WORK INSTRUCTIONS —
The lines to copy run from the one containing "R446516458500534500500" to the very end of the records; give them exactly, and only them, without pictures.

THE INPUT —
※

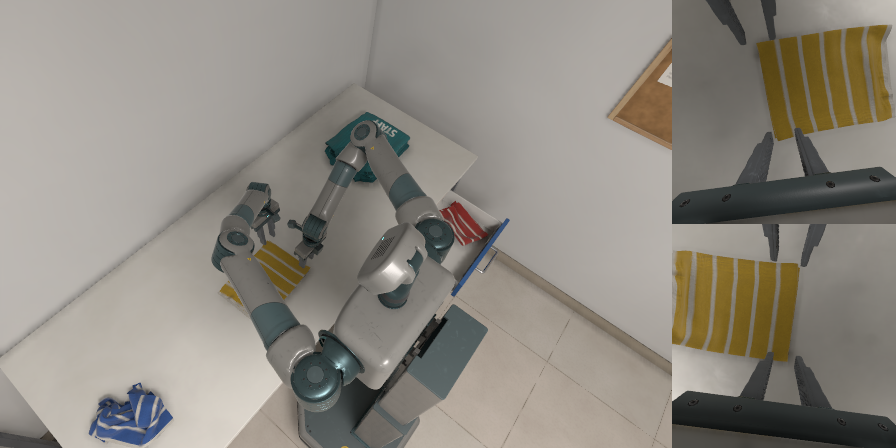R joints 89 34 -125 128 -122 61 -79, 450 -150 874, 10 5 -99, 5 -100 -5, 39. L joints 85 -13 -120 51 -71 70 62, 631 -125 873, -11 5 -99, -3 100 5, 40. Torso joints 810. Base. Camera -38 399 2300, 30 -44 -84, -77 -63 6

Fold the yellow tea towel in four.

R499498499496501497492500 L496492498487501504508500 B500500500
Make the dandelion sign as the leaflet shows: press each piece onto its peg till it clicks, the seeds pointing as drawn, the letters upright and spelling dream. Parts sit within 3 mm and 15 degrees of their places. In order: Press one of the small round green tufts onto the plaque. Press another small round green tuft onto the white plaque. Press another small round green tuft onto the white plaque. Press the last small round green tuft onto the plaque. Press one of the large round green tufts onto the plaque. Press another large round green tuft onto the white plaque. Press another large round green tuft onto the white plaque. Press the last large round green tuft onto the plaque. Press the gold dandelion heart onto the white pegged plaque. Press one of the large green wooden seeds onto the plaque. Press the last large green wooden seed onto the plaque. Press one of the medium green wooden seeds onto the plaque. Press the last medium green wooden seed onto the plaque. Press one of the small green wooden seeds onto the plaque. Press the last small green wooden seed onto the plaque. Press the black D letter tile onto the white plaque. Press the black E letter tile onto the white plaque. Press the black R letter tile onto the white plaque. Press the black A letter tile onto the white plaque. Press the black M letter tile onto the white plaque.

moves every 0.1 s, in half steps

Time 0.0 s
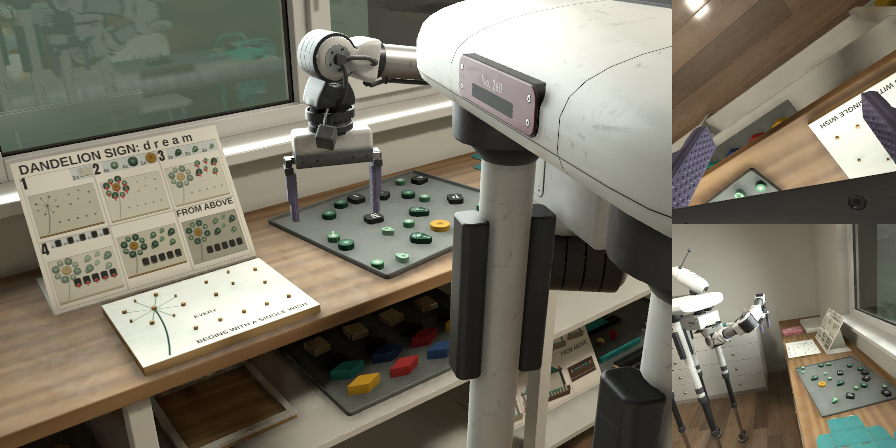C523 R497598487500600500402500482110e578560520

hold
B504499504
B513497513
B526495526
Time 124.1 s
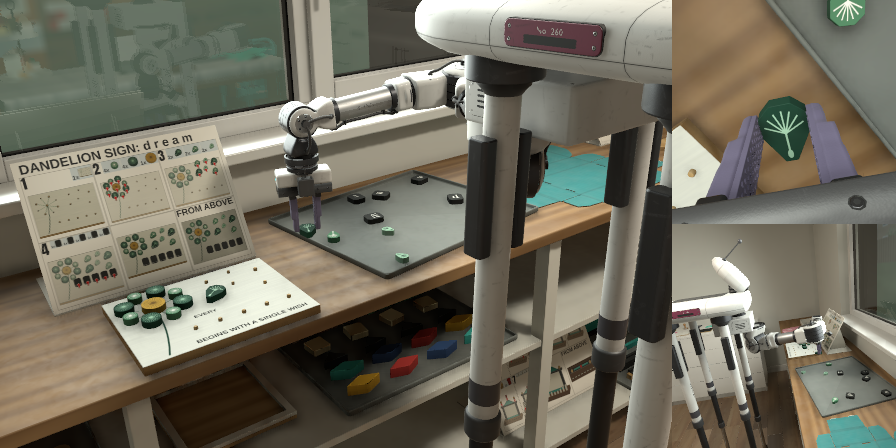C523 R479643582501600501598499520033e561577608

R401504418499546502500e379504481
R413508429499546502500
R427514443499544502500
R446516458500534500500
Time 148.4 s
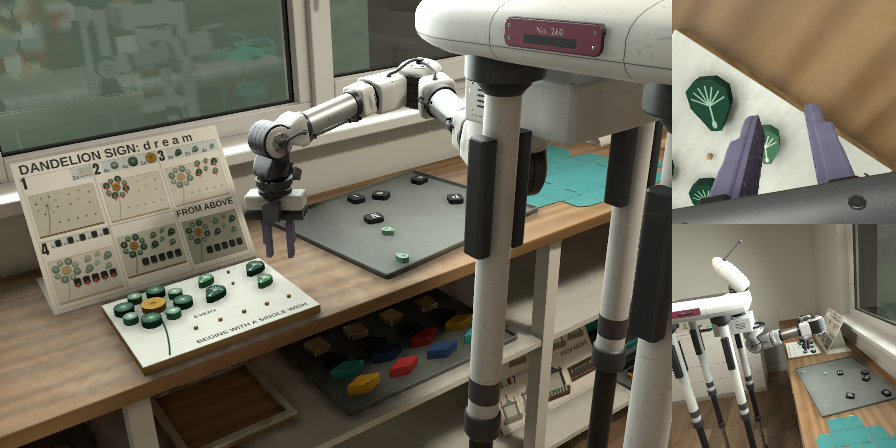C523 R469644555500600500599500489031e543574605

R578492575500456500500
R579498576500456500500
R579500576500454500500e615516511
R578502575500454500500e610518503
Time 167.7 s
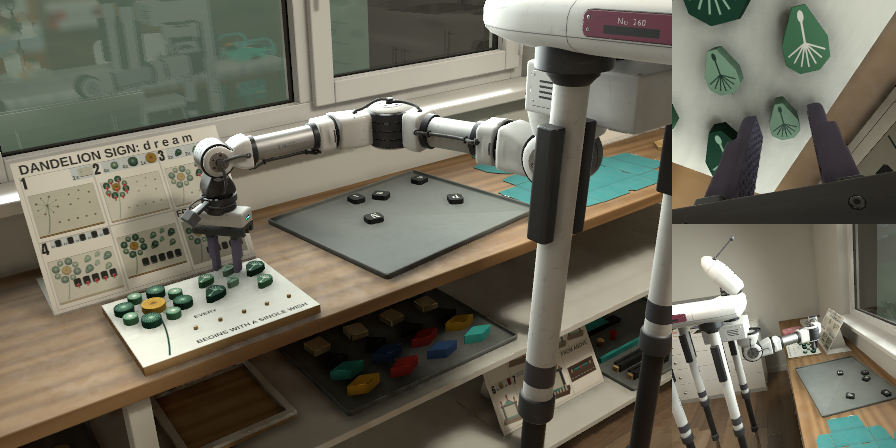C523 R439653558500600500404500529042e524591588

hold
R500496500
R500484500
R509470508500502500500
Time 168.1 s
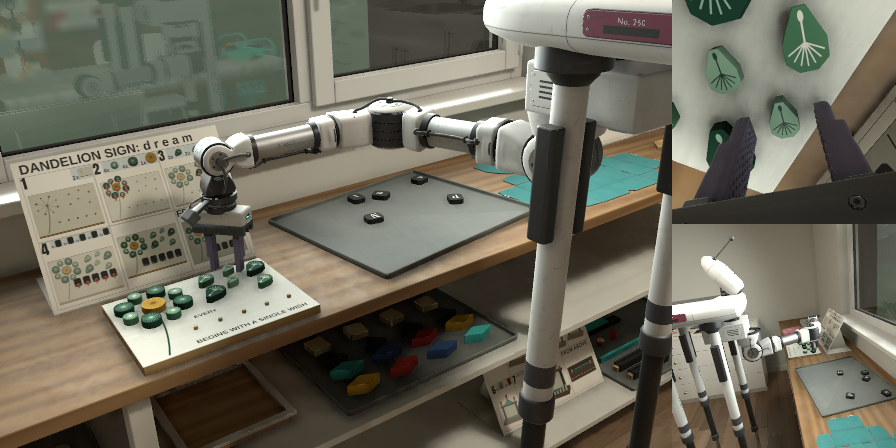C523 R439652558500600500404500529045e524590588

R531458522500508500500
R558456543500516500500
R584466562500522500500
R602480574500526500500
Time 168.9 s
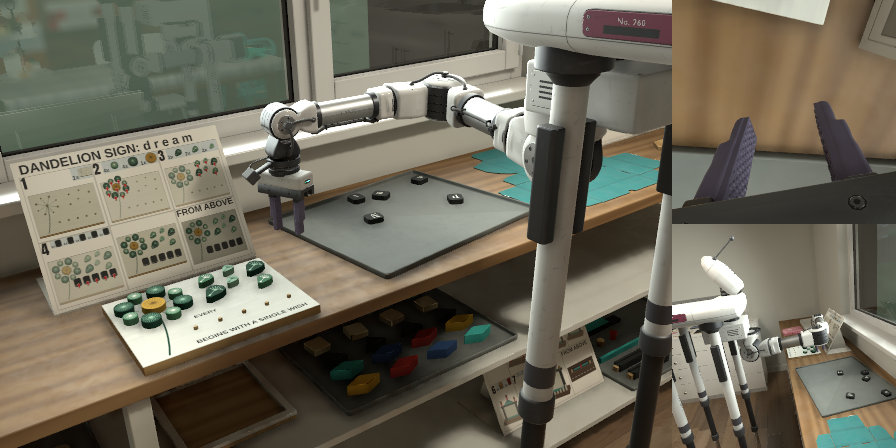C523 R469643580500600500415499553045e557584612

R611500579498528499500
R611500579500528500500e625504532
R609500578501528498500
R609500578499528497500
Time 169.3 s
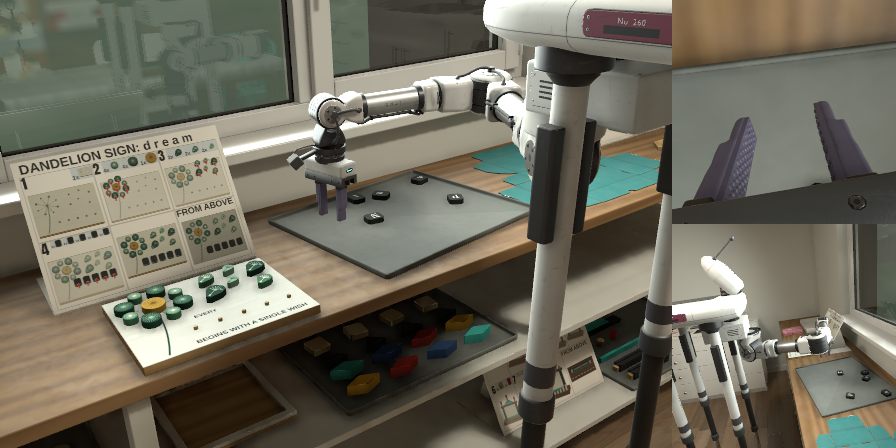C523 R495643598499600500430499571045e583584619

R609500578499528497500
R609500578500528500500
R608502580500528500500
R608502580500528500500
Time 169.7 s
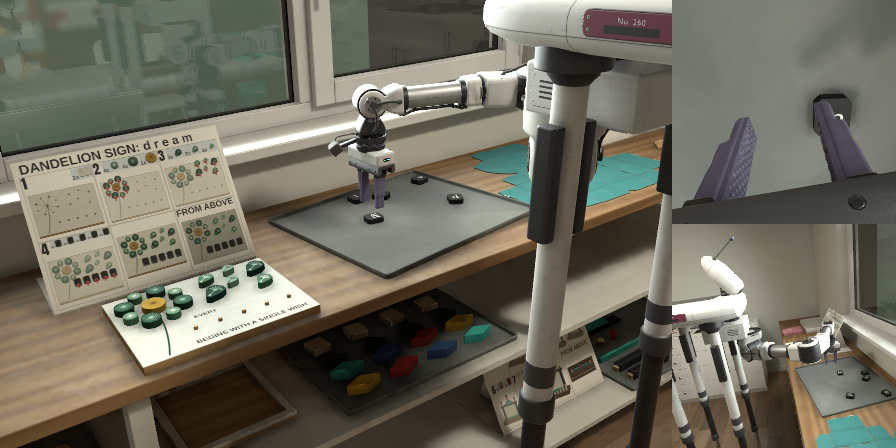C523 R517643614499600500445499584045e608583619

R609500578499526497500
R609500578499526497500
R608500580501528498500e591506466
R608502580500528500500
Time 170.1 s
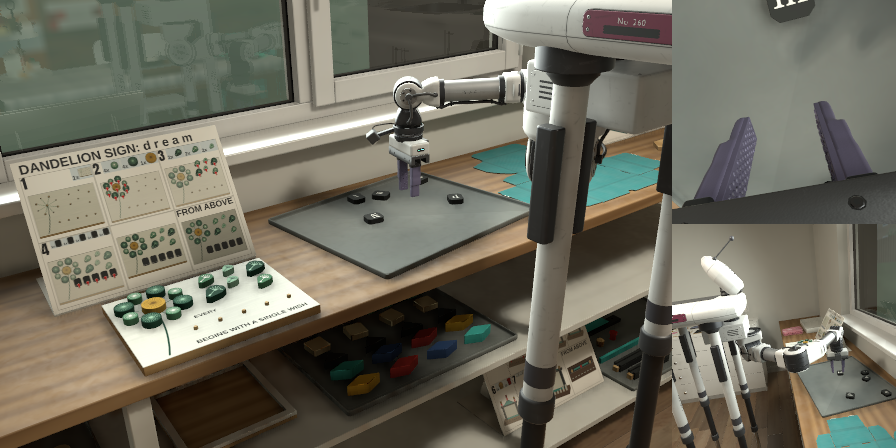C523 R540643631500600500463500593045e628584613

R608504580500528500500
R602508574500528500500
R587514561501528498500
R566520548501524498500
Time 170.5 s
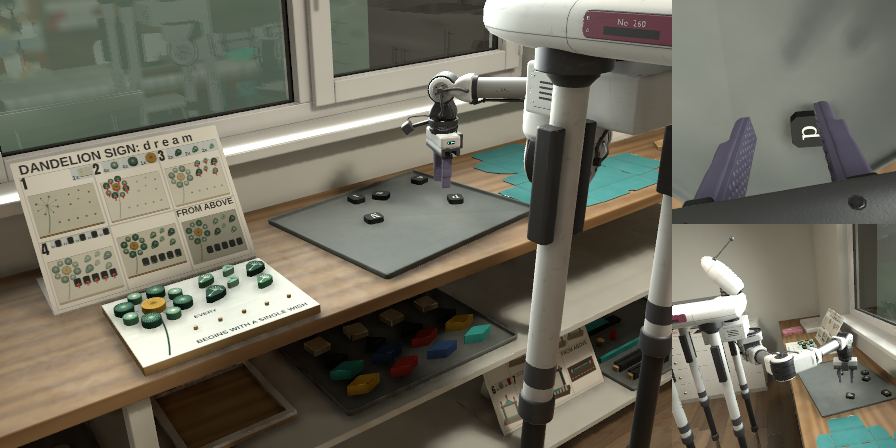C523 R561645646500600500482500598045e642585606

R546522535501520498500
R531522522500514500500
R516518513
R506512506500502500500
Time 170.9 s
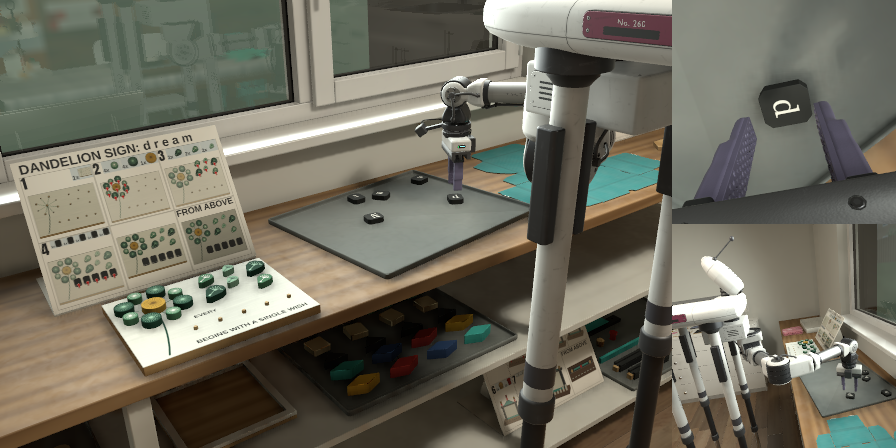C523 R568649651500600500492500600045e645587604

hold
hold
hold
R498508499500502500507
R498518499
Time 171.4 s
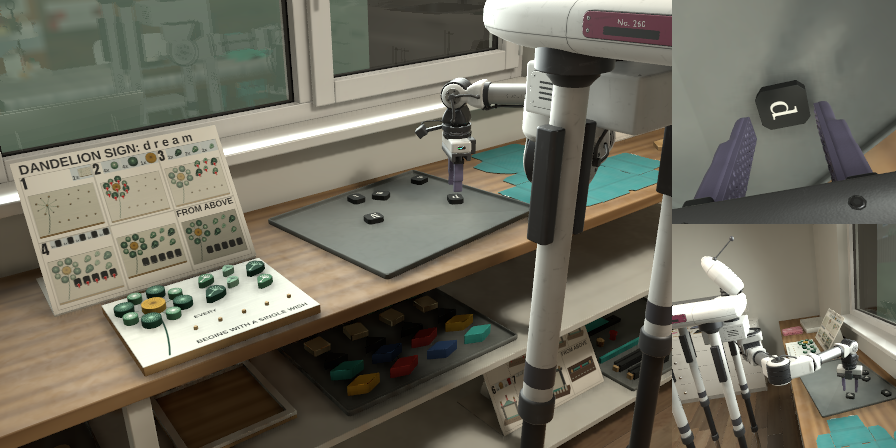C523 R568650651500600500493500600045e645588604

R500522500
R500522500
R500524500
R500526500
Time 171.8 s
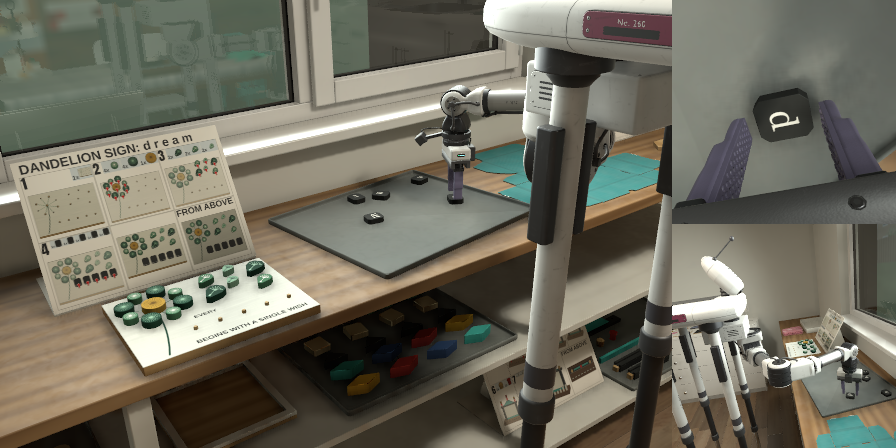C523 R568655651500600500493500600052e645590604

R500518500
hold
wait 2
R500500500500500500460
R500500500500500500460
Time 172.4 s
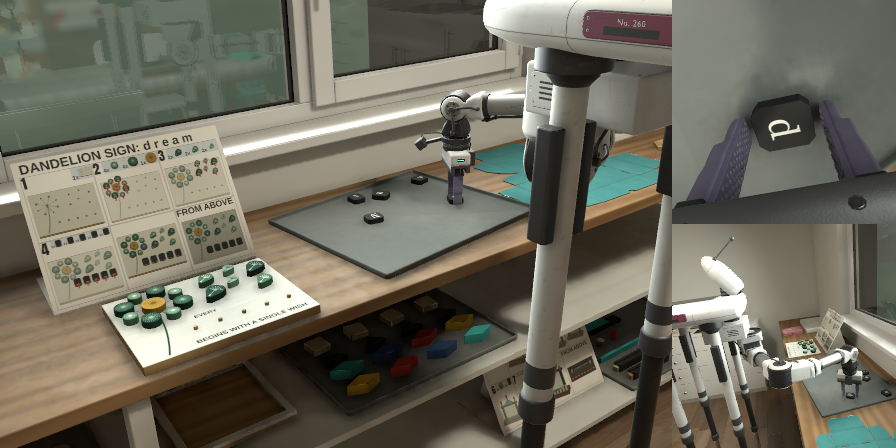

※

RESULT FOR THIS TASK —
R446516458500534500500
Time 148.4 s
C523 R469644555500600500599500489031e543574605

R578492575500456500500
R579498576500456500500
R579500576500454500500e615516511
R578502575500454500500e610518503
Time 167.7 s
C523 R439653558500600500404500529042e524591588

hold
R500496500
R500484500
R509470508500502500500
Time 168.1 s
C523 R439652558500600500404500529045e524590588

R531458522500508500500
R558456543500516500500
R584466562500522500500
R602480574500526500500
Time 168.9 s
C523 R469643580500600500415499553045e557584612

R611500579498528499500
R611500579500528500500e625504532
R609500578501528498500
R609500578499528497500
Time 169.3 s
C523 R495643598499600500430499571045e583584619

R609500578499528497500
R609500578500528500500
R608502580500528500500
R608502580500528500500
Time 169.7 s
C523 R517643614499600500445499584045e608583619

R609500578499526497500
R609500578499526497500
R608500580501528498500e591506466
R608502580500528500500
Time 170.1 s
C523 R540643631500600500463500593045e628584613

R608504580500528500500
R602508574500528500500
R587514561501528498500
R566520548501524498500
Time 170.5 s
C523 R561645646500600500482500598045e642585606

R546522535501520498500
R531522522500514500500
R516518513
R506512506500502500500
Time 170.9 s
C523 R568649651500600500492500600045e645587604

hold
hold
hold
R498508499500502500507
R498518499
Time 171.4 s
C523 R568650651500600500493500600045e645588604

R500522500
R500522500
R500524500
R500526500
Time 171.8 s
C523 R568655651500600500493500600052e645590604

R500518500
hold
wait 2
R500500500500500500460
R500500500500500500460
Time 172.4 s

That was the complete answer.